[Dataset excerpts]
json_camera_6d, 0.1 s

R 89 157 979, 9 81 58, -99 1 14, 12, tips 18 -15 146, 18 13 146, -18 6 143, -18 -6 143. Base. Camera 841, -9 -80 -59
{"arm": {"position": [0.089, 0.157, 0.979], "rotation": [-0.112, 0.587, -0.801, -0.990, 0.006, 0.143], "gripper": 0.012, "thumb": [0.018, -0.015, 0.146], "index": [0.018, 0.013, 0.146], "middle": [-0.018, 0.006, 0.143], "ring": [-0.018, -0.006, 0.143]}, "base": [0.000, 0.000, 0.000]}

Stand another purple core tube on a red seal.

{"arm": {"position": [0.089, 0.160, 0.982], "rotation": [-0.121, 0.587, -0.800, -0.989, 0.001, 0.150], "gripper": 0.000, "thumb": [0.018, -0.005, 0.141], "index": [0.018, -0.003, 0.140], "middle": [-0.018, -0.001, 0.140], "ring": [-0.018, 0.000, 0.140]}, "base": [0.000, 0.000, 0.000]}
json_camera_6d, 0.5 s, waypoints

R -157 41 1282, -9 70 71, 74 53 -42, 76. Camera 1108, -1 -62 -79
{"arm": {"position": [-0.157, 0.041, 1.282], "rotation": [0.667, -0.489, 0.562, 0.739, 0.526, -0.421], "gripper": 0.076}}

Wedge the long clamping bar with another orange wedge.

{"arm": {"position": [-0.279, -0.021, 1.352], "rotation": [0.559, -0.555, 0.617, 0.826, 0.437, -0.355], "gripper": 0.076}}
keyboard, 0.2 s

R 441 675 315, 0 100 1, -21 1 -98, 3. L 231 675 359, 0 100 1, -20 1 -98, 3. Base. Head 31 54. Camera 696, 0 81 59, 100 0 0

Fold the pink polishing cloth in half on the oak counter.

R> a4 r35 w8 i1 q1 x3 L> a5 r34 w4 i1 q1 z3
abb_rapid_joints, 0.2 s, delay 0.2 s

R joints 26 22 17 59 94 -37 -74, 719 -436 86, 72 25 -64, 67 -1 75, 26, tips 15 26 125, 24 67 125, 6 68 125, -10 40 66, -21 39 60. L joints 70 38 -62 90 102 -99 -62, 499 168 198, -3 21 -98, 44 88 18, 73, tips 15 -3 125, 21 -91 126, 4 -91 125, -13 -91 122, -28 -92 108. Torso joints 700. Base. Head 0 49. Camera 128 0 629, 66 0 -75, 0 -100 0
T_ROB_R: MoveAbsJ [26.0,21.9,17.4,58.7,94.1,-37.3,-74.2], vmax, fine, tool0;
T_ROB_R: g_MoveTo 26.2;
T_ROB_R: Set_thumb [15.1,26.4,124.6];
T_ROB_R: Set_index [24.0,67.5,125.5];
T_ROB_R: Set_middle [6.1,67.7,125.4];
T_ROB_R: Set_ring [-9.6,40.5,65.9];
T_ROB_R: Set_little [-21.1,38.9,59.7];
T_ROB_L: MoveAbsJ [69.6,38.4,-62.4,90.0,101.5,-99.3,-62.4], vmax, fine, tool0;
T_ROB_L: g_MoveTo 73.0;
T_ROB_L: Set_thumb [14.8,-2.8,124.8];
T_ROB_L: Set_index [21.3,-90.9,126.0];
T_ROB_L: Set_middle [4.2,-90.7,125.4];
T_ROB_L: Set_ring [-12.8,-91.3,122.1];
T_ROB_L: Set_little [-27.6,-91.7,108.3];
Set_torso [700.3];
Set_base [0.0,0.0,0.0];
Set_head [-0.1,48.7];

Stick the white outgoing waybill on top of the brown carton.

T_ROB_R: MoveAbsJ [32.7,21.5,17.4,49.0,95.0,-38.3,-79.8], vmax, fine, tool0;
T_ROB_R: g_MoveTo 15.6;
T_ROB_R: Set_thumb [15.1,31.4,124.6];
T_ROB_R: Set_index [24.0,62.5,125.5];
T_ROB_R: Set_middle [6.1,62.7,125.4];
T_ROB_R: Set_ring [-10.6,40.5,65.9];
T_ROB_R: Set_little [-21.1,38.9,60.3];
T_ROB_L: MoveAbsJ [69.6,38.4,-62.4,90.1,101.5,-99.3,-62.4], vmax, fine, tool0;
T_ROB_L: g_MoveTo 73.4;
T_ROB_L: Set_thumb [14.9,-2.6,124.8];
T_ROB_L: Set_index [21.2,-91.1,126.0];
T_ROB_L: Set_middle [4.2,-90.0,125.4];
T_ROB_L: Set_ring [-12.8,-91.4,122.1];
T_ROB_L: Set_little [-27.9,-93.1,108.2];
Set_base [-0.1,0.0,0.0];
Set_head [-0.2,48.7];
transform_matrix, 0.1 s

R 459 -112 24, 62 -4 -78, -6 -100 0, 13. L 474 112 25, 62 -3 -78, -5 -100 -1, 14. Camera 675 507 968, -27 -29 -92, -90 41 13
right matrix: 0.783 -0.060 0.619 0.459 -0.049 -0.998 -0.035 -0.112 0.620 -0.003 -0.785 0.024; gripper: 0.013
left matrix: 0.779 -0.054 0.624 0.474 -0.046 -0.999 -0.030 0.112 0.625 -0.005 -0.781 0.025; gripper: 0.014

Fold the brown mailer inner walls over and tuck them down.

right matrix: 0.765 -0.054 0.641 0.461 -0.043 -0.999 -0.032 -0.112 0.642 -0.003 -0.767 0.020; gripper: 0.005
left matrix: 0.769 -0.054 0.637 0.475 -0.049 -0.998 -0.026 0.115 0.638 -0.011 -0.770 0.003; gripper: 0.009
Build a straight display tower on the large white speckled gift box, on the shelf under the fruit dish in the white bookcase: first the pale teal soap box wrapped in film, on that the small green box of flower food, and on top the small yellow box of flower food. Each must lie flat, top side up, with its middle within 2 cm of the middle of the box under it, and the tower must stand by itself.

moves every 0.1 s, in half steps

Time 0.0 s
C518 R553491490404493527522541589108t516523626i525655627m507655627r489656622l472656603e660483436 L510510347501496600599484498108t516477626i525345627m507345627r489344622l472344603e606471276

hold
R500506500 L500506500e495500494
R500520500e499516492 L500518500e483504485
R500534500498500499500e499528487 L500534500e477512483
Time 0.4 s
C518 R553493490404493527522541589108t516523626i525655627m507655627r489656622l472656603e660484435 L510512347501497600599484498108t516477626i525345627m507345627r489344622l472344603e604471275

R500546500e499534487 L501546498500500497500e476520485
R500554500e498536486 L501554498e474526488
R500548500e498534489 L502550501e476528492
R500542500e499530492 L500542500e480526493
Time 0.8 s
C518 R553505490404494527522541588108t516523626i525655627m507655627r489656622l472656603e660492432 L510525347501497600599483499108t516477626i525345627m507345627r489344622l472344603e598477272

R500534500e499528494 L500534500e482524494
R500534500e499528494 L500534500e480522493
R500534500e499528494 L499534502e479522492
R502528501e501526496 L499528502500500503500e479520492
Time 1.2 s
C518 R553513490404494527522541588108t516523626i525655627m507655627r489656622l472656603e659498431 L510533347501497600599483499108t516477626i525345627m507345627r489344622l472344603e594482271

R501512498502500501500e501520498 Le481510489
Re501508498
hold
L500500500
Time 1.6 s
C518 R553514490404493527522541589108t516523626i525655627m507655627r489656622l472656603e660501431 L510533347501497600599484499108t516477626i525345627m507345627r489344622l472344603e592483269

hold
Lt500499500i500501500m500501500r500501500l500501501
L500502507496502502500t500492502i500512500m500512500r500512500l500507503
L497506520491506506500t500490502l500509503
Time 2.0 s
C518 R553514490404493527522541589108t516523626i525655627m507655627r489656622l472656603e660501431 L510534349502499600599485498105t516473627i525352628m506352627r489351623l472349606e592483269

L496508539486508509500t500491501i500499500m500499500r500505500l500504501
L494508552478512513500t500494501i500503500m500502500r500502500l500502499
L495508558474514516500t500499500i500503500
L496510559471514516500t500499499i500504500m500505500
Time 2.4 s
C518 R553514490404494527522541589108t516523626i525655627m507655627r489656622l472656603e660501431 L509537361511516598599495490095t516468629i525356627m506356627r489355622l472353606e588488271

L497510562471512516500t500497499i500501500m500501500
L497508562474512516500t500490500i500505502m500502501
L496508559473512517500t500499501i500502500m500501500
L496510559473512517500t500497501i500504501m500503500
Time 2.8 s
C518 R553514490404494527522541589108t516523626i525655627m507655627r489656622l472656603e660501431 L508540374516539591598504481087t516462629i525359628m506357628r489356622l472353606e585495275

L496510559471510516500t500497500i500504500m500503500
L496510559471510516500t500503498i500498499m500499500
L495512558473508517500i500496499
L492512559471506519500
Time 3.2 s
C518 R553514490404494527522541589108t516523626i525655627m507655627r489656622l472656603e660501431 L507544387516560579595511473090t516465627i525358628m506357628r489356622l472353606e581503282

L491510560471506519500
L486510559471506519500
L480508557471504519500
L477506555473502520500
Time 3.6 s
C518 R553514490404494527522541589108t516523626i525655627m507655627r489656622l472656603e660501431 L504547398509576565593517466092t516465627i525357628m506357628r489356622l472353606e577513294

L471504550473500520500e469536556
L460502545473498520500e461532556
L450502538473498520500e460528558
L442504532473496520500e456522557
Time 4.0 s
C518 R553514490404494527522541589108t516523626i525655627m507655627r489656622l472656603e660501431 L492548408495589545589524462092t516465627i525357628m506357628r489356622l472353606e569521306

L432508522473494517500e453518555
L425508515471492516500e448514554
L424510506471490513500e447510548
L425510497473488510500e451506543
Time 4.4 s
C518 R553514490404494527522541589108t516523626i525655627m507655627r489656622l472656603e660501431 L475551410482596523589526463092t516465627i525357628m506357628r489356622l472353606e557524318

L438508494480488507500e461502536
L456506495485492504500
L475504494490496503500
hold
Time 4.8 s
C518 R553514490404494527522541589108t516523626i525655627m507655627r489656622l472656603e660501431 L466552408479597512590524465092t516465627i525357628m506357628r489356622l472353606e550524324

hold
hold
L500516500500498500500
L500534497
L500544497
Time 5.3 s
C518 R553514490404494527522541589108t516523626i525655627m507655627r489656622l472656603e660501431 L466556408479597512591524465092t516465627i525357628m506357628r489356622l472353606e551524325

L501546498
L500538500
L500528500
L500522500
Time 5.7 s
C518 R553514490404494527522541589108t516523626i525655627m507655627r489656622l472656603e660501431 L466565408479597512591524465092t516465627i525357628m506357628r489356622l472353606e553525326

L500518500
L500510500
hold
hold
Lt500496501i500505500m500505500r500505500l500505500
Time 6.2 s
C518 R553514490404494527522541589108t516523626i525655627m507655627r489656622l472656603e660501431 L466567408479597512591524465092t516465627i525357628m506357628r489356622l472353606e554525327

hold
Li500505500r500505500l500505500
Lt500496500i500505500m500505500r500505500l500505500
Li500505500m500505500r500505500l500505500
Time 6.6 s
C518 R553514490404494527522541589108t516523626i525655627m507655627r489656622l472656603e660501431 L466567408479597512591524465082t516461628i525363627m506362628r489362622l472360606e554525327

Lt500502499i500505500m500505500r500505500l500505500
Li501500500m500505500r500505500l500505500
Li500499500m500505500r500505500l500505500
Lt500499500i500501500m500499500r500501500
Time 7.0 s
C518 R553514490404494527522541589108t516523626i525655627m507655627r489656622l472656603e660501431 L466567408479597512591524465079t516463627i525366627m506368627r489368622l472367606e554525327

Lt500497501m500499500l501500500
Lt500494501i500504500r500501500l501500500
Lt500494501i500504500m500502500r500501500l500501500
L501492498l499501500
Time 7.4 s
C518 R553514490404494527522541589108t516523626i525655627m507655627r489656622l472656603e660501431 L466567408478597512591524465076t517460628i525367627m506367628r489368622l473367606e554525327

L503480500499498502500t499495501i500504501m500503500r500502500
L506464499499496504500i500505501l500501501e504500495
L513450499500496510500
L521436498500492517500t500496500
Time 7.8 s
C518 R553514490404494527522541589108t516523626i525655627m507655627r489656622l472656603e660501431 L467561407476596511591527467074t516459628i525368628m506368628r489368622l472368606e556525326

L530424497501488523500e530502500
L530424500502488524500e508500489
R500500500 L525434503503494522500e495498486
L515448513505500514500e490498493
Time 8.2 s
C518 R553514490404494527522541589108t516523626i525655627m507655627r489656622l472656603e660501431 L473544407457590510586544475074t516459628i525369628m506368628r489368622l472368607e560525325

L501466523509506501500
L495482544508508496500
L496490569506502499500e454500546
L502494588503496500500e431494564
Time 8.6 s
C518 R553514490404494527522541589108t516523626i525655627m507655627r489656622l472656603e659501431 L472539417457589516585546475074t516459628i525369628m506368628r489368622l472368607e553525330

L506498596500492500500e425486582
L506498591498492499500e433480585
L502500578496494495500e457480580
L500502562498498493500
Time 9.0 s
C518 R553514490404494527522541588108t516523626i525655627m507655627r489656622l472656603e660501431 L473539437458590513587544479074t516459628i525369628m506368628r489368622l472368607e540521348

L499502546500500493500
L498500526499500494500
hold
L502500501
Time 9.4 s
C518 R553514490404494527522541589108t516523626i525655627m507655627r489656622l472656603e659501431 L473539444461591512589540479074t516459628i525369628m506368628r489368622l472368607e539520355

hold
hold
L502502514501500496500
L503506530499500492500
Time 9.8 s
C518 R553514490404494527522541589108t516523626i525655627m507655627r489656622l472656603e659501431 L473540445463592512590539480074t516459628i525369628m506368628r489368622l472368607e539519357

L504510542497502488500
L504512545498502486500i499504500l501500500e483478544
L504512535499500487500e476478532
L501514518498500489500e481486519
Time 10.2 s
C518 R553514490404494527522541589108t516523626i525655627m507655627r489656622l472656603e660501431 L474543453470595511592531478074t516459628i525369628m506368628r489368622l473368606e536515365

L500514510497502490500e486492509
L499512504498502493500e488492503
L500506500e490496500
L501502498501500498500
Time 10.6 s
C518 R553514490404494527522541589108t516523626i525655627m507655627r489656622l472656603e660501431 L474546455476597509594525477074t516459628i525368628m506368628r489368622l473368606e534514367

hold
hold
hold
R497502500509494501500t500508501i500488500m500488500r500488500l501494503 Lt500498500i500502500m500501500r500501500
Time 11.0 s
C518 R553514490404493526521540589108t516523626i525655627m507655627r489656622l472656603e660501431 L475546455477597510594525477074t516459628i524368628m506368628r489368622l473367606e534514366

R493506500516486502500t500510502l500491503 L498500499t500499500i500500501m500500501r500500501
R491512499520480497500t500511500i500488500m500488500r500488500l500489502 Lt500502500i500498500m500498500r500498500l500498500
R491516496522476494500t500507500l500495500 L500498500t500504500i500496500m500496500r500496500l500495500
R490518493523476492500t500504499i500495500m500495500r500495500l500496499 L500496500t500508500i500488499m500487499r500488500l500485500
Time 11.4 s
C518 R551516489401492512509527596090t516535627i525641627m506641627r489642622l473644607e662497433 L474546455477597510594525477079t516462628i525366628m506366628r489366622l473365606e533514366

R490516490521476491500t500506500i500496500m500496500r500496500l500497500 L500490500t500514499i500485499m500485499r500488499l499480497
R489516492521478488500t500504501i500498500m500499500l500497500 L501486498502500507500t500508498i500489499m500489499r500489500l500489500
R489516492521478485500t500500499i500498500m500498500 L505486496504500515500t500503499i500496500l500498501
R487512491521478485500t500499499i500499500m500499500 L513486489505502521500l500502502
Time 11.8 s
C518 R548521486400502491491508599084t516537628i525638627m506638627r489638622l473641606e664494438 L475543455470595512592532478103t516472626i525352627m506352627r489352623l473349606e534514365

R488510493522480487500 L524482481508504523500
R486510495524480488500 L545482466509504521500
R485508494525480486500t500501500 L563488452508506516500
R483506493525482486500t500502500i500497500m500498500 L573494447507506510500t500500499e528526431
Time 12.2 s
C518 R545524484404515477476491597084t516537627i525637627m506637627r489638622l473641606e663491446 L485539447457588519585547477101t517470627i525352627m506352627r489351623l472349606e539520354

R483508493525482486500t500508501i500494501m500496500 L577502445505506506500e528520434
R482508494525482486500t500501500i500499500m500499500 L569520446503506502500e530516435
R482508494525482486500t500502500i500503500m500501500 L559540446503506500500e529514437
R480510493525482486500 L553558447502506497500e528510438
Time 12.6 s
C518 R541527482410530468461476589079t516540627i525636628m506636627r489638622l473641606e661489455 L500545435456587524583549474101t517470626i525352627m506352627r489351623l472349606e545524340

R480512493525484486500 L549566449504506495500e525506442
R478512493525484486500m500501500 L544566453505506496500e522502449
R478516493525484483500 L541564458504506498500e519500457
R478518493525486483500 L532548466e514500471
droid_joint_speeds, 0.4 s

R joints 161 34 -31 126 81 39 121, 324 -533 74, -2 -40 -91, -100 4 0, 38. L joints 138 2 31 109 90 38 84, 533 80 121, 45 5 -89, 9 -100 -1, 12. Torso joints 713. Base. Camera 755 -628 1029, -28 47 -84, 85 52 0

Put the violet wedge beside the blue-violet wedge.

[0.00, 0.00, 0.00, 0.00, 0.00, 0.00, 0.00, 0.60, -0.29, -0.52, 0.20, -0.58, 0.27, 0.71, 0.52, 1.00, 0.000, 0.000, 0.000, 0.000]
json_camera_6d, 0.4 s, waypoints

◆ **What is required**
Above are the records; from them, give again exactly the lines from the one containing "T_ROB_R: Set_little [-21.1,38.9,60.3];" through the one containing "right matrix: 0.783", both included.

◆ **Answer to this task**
T_ROB_R: Set_little [-21.1,38.9,60.3];
T_ROB_L: MoveAbsJ [69.6,38.4,-62.4,90.1,101.5,-99.3,-62.4], vmax, fine, tool0;
T_ROB_L: g_MoveTo 73.4;
T_ROB_L: Set_thumb [14.9,-2.6,124.8];
T_ROB_L: Set_index [21.2,-91.1,126.0];
T_ROB_L: Set_middle [4.2,-90.0,125.4];
T_ROB_L: Set_ring [-12.8,-91.4,122.1];
T_ROB_L: Set_little [-27.9,-93.1,108.2];
Set_base [-0.1,0.0,0.0];
Set_head [-0.2,48.7];
transform_matrix, 0.1 s

R 459 -112 24, 62 -4 -78, -6 -100 0, 13. L 474 112 25, 62 -3 -78, -5 -100 -1, 14. Camera 675 507 968, -27 -29 -92, -90 41 13
right matrix: 0.783 -0.060 0.619 0.459 -0.049 -0.998 -0.035 -0.112 0.620 -0.003 -0.785 0.024; gripper: 0.013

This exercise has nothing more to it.